Date of Award

3-2018

Degree Type

Thesis

Degree Name

Master of Science

Department

Biology

Program

Biology

First Advisor/Chairperson

Erich Ottem

Abstract

Brain-derived neurotrophic factor (BDNF) is a small, diffusible protein essential for the development and function of neurons. It is synthesized by many types of tissue, including muscle. BDNF actions are mediated via binding to its receptor, tyrosine receptor kinase B (TrkB). The BDNF-TrkB complex is endocytosed into a specialized vesicle, which induces downstream signaling cascades locally in the dendrites, or, more often, is delivered to the cell soma via retrograde axonal transport, where it modulates gene expression. BDNF activation of TrkB is critical for the initiation of axonal transport, and this cellular process relies on the interaction of numerous adaptor proteins, including dynactin and JIP3, which help bind cargo to motor proteins. Disruption of retrograde transport is a hallmark of several neuromuscular diseases, including SBMA, Huntington’s disease, and ALS. The roles of BDNF and TrkB are not well-characterized in muscle or motor neurons. This study addressed the function of TrkB in neuromuscular junctions (NMJs) and its roles in motor neuron axonal transport.
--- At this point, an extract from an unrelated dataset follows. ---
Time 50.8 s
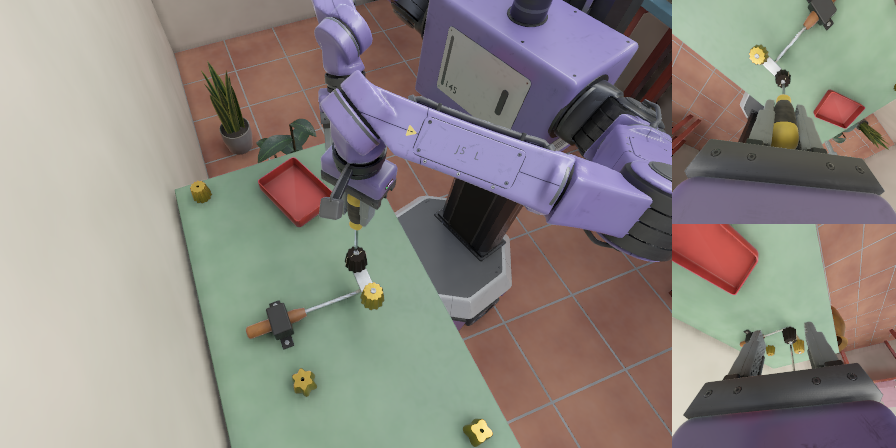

The expression of TrkB, and its activated form, phosphorylated-TrkB (p-TrkB), were assessed in the presynaptic and postsynaptic terminals of gastrocnemius-associated NMJs of mice missing muscle-derived BDNF. Further, the accumulation of TrkB, p-TrkB, dynactin, and JIP3 were evaluated following sciatic nerve ligations to assess the functionality of axonal transport mechanisms in mice lacking muscle-synthesized BDNF. Pre- and postsynaptic TrkB activation was significantly reduced, and both anterograde and retrograde transport were significantly impaired in MuscleBDNF-deficient mice. This study provided insight into the disease process of neuromuscular diseases such as ALS.